Experiments of this week:
Experiment 13A: observe the imperfections of a real life op-amp like bias and offset.
Experiment 13B: observe the properties of an op-amp like GB product and slew rate.
Experiment 13C: observe the behaviour of integrator and differentiator circuits.
Structure of an experiment:
Predict + Stimulate (35 min): This is homework and should be finished before you start your 4 hours practicum session (done individually)
Build + Measure (45 min): with your partner (group of 2)
Evaluate (10 min): with a group of 4 (per table)
BACKGROUND#
⏳ Estimated time: 10 min
The op-amp in theory is quite an ideal device. In practice the op-amp has some flaws, luckily these are not so dominant that the op-amp is not usable, but from time to time you need to consider these non-ideal characteristics. In this experiment we will have a look at the current flowing into the op-amps inputs (bias current) and the offset-voltage, a small voltage difference at the op-amps inputs. In order to be able to analyze these currents and voltages we need a model for the real-life op-amp. A model including the non-ideal characteristics mentioned above is shown the image below. It consists of an ideal op-amp and some current and voltage sources:
In this model we can see two current sources, these resemble the current flowing into the op-amps inputs, these are called the bias-currents. We see a voltage source, called the offset-voltage. The red-colored op-amp in the diagram is an ideal op-amp. With some simple measurements we can estimate the value of the bias-currents and the offset-voltage. The measurements involve a multimeter, op-amp and a resistor.
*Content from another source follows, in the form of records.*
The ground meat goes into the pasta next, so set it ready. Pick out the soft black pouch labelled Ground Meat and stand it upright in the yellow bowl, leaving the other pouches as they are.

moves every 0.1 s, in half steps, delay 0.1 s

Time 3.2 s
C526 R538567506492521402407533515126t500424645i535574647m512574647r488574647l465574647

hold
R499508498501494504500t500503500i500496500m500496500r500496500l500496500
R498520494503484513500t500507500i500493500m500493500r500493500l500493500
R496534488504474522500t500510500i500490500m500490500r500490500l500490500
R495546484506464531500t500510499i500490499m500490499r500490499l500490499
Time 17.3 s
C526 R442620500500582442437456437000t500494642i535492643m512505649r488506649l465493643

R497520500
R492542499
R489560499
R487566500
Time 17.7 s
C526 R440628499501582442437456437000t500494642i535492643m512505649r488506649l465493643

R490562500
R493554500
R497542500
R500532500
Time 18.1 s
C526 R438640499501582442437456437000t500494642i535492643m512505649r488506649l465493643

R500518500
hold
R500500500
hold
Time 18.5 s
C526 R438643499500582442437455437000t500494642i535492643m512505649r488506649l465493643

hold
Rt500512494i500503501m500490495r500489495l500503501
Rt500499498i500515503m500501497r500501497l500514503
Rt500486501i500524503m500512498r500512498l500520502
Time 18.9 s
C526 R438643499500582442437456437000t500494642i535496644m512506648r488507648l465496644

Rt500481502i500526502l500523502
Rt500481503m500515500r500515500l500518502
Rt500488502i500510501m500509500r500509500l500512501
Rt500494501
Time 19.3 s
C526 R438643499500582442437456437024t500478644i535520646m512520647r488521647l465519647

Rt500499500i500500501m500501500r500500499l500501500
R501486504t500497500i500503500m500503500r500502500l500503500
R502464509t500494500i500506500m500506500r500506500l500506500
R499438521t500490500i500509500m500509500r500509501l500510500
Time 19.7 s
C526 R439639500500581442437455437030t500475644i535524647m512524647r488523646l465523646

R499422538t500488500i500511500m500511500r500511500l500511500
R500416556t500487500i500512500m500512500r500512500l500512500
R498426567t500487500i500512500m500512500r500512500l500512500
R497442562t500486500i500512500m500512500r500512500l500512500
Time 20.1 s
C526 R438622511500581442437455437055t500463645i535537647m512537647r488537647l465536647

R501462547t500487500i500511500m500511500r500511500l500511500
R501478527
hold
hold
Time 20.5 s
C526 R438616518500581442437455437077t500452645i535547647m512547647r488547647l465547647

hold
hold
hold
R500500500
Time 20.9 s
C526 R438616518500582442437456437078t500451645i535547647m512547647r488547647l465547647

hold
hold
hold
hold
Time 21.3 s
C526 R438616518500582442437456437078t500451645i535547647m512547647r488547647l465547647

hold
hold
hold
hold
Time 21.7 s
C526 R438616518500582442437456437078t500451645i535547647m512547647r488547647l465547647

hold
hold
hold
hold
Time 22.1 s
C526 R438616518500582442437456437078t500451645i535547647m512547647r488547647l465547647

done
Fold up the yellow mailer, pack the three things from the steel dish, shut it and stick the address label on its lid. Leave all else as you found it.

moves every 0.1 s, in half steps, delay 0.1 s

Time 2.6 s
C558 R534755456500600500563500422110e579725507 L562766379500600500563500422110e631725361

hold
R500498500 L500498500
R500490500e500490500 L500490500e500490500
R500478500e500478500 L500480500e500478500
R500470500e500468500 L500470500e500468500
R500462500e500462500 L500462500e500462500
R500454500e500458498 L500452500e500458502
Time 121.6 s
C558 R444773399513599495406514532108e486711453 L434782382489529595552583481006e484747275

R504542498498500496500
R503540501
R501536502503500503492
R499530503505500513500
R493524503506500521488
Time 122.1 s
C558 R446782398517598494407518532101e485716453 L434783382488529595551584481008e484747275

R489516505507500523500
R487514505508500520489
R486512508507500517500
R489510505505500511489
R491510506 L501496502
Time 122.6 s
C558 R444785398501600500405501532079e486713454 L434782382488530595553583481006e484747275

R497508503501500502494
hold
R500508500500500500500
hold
With one input (non-inverting) input connected to ground we can neglect the bias-current needed for the non-inverting input. The only two sources having an influence then are the offset-voltage, \(V_\mathrm{offset}\) and the bias-current of the inverting input. The feedback network will be connected to the inverting input, and will look like the circuit shown below:
The only resistor in the circuit is \(R_\mathrm{f}\). Regard this circuit as a non-inverting ampilifier, noting that \(R_\mathrm{i}\) is not there (i.e. infinite resistance). Think about the following questions:
What will happen to the gain when \(R_\mathrm{i}\) is infinite?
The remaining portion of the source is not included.